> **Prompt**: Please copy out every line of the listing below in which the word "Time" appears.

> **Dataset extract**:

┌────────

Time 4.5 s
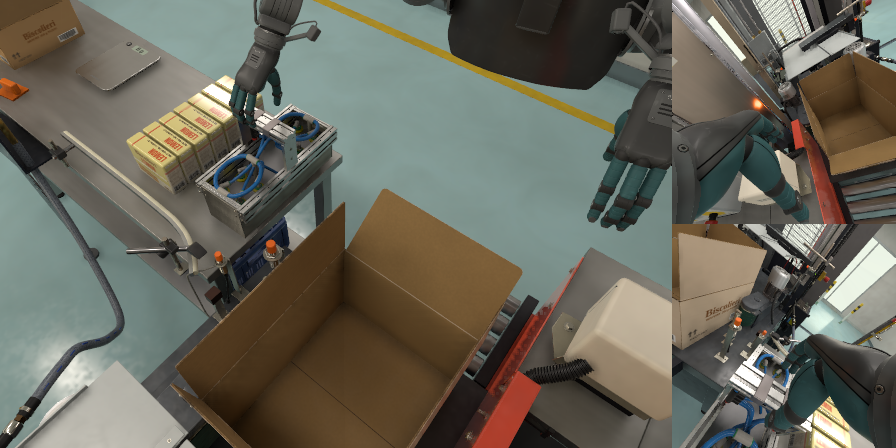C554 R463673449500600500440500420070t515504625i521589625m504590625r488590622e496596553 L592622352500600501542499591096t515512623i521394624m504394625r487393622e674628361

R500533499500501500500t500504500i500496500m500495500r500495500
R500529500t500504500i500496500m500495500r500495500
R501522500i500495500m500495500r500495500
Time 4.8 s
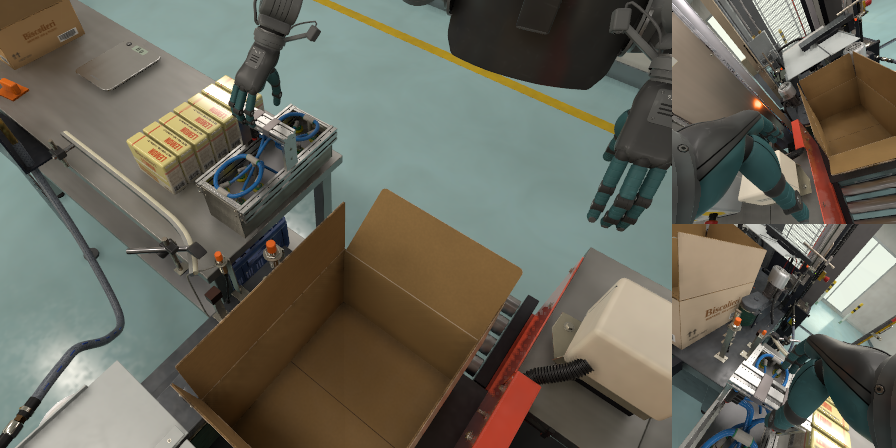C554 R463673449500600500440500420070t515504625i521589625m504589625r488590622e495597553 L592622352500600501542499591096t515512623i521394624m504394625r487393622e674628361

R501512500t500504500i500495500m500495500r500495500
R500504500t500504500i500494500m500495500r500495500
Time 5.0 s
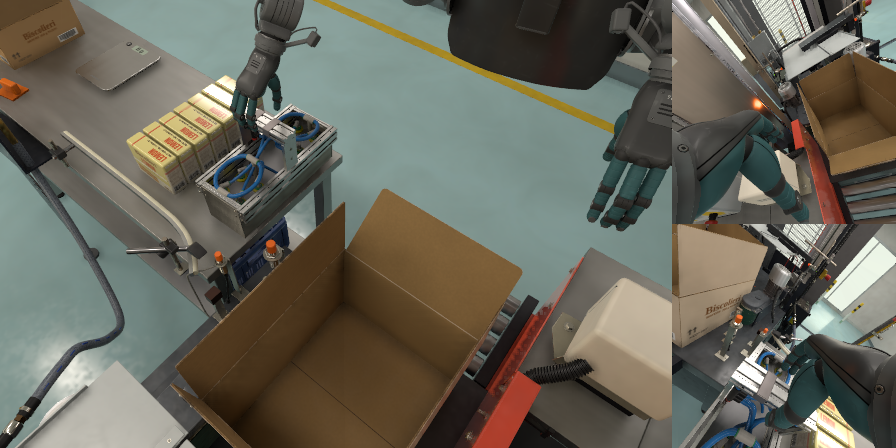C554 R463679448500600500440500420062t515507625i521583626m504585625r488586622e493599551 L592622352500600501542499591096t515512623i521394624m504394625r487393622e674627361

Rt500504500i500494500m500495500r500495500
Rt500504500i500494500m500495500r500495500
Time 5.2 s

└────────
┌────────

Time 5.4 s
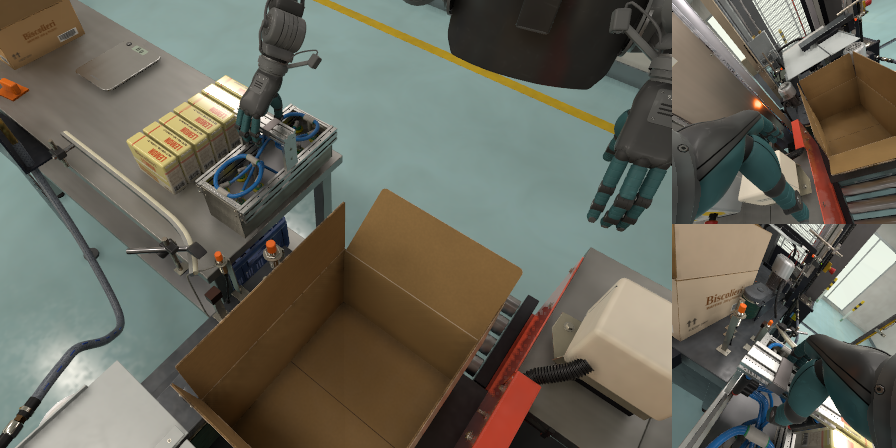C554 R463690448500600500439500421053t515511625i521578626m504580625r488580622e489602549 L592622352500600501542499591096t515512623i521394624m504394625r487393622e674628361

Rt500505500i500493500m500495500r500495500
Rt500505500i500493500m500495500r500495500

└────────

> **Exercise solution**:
Time 4.5 s
Time 4.8 s
Time 5.0 s
Time 5.2 s
Time 5.4 s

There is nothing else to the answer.